Kame snorted. "Sure that's not what happened on your first turn?"
"Hey! Don't insult the guy who was nice enough to drive you home."
"You're right." Kame grabbed his bag from the backseat. "Thanks for the ride." He paused with his hand on the door. "They told me I have to do it again next year. You do it every year too, right?"
"Yeah, since I turned eighteen, and it'll be twice a year when I turn twenty. Don't know how long we have to keep this up." Jin sighed. "Probably the rest of our careers."
"Why?"
"Because it's in our contracts."
"Not that. I mean, why are we donating blood in the first place?"
Jin didn't have an answer for him, and Kame didn't get anywhere with his attempts to bribe their senpai with his cooking. There were a lot of things the agency didn't talk about, like what happened to people who left (or worse yet, the people who tried to leave and showed up the next morning with haunted eyes and high collars, pledging their eternal loyalty to Johnny H. Kitagawa). It wasn't restricted to the Juniors either - he'd heard from Yamapi after his debut that he still had to give his donation every year, not that he knew why.
It didn't seem like much. They were young, they were healthy, they could afford to spare it. The agency had their sweat and sometimes their tears, so why not their blood too? As a return for the chance to make a living doing what they loved, a pint or two every twelve months amounted to very little.
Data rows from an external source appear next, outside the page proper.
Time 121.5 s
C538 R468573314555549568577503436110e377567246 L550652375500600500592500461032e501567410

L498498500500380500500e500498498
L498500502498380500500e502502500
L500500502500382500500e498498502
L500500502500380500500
But every six months meant another trip to the clinic and another bandage on Jin's arm that he wasn't allowed to tell his parents about. He'd asked, once, what would happen if he explained it to his family, and the nurse had given him a cookie and an ultimatum. Damned if he was going to be the one to endanger KAT-TUN's future debut.
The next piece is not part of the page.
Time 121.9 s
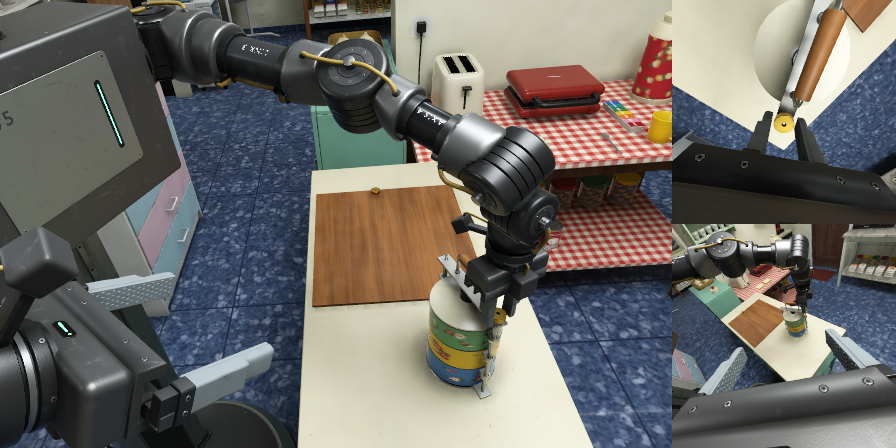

"I don't like it either," Kame said when Jin told him, "but it has to be our turn next. We're ready, you know we are."
"We've been ready for a long time," Jin grumbled. "Maybe they're waiting until we've given ten pints or something. I'd like to debut before I'm thirty."
"You will. We all will."
But it wasn't up to Kame - it was up to all of them. Jin didn't want to be one of those Juniors who got left behind when all his friends debuted. He'd seen what had happened to Four Tops. After that, there was really no choice left to him, to them, to anyone who wanted to make it. And Jin wanted that, badly, even if it meant needles and bruising and questions nobody wanted to answer. It was his blood and he had every right to keep it where it belonged, inside his body.
Most of the year, he could pretend that was true. He could sing and dance, and fool around for the cameras with the others on Shounen Club. He could teach himself songs on the guitar and pretend not to notice that patch on the underside of his arm, where faded bruises remained in his imagination. No big deal. Just like everyone else.
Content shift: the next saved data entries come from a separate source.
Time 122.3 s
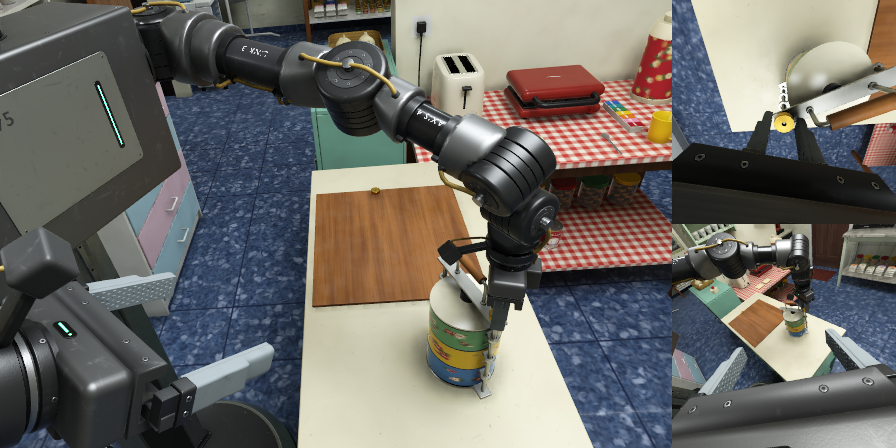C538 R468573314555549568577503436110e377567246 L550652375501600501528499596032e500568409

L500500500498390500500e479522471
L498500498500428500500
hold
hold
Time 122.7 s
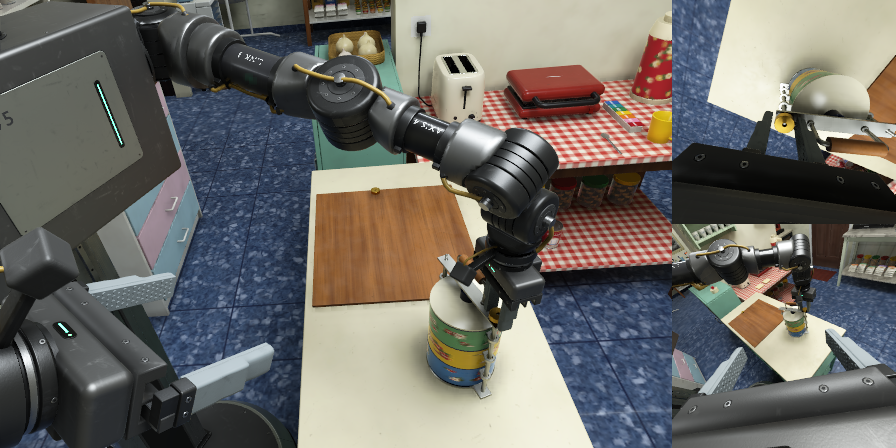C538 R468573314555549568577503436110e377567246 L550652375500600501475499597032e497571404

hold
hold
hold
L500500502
Except when Kame picked him up afterwards, or he picked Kame up, and they'd take it in turns to wait with a steadying arm and teasing comment at the ready. Kame always resented the temporary weakness, and Jin would have to distract him from not being able to go out and play baseball straight away by challenging him to play it on Nintendo instead. Kame would return the favour by cooking Jin a proper meal when his turn came, because Jin's skills in that arena were questionable enough without adding dizziness to the mix and it was considerably safer to keep him away from knives.
Kame couldn't keep him away from the needles, but he made it easier for Jin to forget about them afterwards.